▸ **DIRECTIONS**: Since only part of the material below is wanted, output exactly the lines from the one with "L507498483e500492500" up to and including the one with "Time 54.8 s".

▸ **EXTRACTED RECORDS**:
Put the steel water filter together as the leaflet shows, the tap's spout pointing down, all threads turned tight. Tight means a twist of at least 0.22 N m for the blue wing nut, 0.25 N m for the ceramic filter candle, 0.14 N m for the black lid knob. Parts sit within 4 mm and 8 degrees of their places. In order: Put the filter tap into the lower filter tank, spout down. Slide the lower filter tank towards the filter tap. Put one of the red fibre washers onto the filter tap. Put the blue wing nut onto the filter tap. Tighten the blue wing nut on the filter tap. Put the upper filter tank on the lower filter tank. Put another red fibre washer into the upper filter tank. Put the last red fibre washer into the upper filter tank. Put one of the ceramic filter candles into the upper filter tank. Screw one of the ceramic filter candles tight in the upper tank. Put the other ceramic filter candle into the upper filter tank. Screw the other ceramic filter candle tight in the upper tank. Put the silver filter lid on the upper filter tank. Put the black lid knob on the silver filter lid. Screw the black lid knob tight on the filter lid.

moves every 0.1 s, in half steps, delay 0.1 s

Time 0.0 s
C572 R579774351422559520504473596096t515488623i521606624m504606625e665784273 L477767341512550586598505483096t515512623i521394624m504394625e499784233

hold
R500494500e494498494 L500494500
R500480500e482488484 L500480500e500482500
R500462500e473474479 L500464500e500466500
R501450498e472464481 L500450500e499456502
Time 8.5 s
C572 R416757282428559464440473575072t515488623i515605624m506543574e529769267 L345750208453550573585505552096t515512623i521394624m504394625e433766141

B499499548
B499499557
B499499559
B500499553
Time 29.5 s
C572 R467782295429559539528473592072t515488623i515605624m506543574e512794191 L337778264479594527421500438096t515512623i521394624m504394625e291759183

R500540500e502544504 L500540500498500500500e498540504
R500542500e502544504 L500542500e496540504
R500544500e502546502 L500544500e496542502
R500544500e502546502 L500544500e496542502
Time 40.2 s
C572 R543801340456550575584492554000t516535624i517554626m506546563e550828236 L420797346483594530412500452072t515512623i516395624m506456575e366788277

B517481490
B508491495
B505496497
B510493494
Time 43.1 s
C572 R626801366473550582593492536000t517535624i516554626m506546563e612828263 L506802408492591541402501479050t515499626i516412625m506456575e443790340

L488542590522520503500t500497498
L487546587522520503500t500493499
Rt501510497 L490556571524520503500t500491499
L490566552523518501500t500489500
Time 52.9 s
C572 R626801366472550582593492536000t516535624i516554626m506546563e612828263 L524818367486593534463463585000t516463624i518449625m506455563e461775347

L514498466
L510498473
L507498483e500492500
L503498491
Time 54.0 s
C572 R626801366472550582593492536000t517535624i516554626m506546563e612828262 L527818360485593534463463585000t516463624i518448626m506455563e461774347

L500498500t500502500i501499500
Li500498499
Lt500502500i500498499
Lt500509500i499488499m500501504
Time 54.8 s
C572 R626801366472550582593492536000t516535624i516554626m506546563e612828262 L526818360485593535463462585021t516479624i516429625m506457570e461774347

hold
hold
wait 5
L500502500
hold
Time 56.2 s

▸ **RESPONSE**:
L507498483e500492500
L503498491
Time 54.0 s
C572 R626801366472550582593492536000t517535624i516554626m506546563e612828262 L527818360485593534463463585000t516463624i518448626m506455563e461774347

L500498500t500502500i501499500
Li500498499
Lt500502500i500498499
Lt500509500i499488499m500501504
Time 54.8 s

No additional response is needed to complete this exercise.